I started this task last weekend. I wasn’t looking forward to it. It’s one of the reasons I’ve been putting it off. I knew it would depress me. I knew I’d writhe and cringe and lament all the copies that are out there with silly mistakes in and what readers would think of my ‘professionalism’ for them. I remember that when I waved bye, bye to them I was confident there weren’t any errors. I’d read each title at least ten times.

One of the starkest lessons I’ve learned with self-publishing is that you cannot do your own proof-reading. You just can’t. After a while you stop seeing things. You read what you want to read not what’s there. Give me an English test and I’m confident I’d get most if not all of these mistakes right. I think I’d have got them right last year. I know them but I just didn’t see them because I developed a form of text blindness.

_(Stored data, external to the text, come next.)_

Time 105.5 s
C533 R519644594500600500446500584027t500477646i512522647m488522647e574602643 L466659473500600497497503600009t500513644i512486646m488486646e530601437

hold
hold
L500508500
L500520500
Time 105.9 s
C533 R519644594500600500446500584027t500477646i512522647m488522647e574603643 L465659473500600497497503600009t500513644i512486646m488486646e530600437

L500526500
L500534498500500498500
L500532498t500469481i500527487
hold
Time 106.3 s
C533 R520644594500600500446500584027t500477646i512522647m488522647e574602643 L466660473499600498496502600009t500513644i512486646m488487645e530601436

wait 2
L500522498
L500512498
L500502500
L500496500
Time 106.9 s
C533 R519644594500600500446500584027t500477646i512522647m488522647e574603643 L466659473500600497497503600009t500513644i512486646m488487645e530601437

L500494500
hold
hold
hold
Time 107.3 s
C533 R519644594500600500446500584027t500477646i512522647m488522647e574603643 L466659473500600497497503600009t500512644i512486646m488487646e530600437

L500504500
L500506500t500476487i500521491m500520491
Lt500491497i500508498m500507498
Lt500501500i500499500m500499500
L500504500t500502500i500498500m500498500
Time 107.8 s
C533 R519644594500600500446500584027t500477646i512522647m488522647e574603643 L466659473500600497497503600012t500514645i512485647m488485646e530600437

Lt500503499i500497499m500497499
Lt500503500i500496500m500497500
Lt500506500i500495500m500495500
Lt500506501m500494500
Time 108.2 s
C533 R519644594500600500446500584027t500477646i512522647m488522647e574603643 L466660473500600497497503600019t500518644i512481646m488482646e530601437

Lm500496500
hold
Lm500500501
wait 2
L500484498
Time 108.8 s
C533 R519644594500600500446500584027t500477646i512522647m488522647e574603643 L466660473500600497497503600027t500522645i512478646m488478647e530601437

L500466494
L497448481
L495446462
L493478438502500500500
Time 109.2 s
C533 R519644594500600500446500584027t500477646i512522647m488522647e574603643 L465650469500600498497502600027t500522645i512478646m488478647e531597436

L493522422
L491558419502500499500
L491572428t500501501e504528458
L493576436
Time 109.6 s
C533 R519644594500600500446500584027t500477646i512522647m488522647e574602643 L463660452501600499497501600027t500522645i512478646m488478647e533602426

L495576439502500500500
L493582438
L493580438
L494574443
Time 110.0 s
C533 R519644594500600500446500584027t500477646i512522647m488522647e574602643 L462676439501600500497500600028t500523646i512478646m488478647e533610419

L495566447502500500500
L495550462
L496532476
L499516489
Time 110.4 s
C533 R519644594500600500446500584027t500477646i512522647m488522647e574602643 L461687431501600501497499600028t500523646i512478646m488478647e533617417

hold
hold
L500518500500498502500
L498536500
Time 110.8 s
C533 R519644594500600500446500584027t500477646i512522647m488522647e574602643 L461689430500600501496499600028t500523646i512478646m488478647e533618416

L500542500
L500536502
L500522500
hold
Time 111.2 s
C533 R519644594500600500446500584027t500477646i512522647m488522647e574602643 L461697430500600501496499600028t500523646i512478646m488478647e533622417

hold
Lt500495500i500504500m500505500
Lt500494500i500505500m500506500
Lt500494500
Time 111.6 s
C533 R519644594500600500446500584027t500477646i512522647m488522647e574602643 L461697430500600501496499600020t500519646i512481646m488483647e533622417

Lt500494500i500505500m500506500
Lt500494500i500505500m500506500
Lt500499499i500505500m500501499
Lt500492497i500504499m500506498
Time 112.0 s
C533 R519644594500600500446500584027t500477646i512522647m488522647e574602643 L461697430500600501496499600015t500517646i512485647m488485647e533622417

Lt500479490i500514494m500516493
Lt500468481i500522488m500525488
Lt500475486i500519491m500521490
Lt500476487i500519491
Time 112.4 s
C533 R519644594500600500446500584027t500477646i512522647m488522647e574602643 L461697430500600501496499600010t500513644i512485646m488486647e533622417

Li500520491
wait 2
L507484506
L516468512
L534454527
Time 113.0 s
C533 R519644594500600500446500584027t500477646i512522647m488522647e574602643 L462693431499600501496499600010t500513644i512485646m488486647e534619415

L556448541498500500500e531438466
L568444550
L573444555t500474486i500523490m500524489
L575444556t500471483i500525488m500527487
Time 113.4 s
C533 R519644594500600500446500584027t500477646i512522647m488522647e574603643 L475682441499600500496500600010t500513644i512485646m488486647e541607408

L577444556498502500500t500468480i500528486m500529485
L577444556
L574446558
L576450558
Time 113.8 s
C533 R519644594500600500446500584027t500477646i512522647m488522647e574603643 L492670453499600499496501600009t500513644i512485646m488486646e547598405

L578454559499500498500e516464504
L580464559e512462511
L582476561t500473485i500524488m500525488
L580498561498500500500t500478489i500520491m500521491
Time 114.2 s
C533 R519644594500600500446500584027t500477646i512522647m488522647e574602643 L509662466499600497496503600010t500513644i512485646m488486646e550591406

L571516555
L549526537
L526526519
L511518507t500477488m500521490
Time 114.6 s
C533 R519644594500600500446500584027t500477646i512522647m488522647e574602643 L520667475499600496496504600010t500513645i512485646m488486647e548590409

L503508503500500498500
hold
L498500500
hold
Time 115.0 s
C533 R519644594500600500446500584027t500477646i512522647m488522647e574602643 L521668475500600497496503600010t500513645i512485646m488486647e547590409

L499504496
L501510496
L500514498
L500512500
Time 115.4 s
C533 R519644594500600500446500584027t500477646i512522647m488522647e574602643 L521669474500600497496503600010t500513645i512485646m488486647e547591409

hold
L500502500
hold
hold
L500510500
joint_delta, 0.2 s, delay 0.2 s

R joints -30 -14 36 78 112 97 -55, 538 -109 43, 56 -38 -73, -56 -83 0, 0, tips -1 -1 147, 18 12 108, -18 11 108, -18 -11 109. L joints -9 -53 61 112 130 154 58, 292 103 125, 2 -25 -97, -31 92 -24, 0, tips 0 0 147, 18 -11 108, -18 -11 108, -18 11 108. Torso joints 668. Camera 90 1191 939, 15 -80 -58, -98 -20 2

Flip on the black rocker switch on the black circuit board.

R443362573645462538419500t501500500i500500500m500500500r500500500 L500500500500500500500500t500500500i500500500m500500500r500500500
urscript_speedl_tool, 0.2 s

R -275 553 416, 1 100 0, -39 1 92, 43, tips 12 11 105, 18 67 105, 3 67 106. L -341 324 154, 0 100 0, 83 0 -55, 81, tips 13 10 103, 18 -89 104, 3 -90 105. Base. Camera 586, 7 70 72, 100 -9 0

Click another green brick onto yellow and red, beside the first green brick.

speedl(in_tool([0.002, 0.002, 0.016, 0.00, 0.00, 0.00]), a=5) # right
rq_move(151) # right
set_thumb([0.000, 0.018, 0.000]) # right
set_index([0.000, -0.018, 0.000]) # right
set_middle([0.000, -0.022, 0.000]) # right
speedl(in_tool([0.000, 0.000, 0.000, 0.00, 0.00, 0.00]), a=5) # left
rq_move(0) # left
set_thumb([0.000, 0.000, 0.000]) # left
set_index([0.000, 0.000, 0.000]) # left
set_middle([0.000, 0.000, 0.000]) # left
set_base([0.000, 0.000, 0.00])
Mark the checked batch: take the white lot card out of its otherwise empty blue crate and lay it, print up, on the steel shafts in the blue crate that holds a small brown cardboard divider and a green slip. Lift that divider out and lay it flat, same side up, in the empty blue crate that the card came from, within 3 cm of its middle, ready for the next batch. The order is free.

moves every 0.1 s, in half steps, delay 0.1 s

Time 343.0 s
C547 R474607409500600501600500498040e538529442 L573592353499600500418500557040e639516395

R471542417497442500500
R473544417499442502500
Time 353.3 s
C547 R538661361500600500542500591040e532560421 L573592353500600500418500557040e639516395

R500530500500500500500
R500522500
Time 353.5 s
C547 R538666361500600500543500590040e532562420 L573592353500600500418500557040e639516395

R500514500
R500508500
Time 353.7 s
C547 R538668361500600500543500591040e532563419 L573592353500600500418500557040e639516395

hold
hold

Another lesson learned is that I should have noted each and every correction and suggestion as they came into me, but I didn’t. Consequently, I had to spend most of my weekend writing time going through my email inboxes and blog pages seeking out all the changes I need to make. It wasn’t actually as painful as I expected it to be. I got my lists out of it and with the spelling, punctuation and grammatical errors I was able to quickly make the necessary alterations in all three books. I find it hard to communicate exactly how wonderful it was to correct the grammatical error of ‘would of’ and ‘he’d of’ which are among the most oft remarked upon.

So that was the easy part. Now I’m reading through them again and seeing if a year away has done anything to give me a new perspective on my writing style. I’m only part way through Rope Enough but I’m seeing things I missed all the times I read it before. I’m also changing a few sentences around that don’t read as well as I now think they might. I’m not going to drastically rewrite any of the books or do a hatchet job on any of them. That would be silly because generally readers who have expressed an opinion for the books have liked them as they are. And these books are part of my publishing history, something of my journey that I don’t want to disturb too much – think sympathetic renovation work of a listed building. They represent the ‘green’ me, the ‘naive’ me and I find a certain appeal in them as they are. Is that weird? If I hadn’t published them already, I’m sure I really would go to town on them. But I have. With the books largely unmolested, readers are also able to get a sense of progress (hopefully) in my writing style and expression. They have a sort of rough diamond unpolished charm. Or am I just being stupidly sentimental? Another good thing about self-publishing – ultimately all that is my decision. And the fact that I can do all this so easily is another bonus of self-publishing and its dynamics that I appreciate.